Packing a Lunch

This is more of a lunch prep food hack than a recipe. You’re generally going to have a more filling and nutritious lunch and food throughout the work day if you plan ahead and pack food from home. Planning begins with a base for your mid-day meal. I like something with a good mix of protein and carbohydrates, so I’ll start with this:

  • 1 fresh red, green or yellow bell pepper diced and sizzled in olive oil in a deep skillet over medium heat
  • Add 1 1/2 lbs ground turkey and brown
  • Season with chipotle, cumin, chilli powder, or cayenne pepper to taste. (You know how much heat you like. Leave out the cayenne or chilli powder if that’s too spicy for you)
  • Add one can each (drained and rinsed to lower the sodium) red kidney beans, black beans, pinto beans
  • Add a cooked pouch of boil-in-bag white or brown rice (you decide)
  • Add  1 1/2 to 2 cups of medium chunky salsa (you don’t want it to be too soupy)
  • Let simmer for 10 min, cool and portion in small plastic containers

Freeze the containers and have them in your lunch box arsenal.

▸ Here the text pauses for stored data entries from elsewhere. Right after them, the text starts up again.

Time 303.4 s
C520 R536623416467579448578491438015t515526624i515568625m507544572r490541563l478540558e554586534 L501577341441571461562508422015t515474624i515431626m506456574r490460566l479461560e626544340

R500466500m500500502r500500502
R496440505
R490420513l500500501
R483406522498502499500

This stuff is seriously good and simple and filling. How many calories? How much are you going to eat? Try these easy additions to round out snacks for the remainder of the day:

  • Oikos Triple Zero Yogurt (one or two cartons depending on how much protein you need)
  • Sliced cucumbers, cherry tomatoes, celery, bell pepper strips…think fresh and snackable
  • Banana, apple, grapes, berries…don’t over-do the fruit, but it’s better than candy or cookies to satisfy a sweet craving

Don’t stress by trying to be too fancy or complicated when you’re jumping off the fast food lunch train. Pack your lunch bag and have it ready in the fridge the night before. Get fresh food that you like that’s not from a box or package. It’s a good start.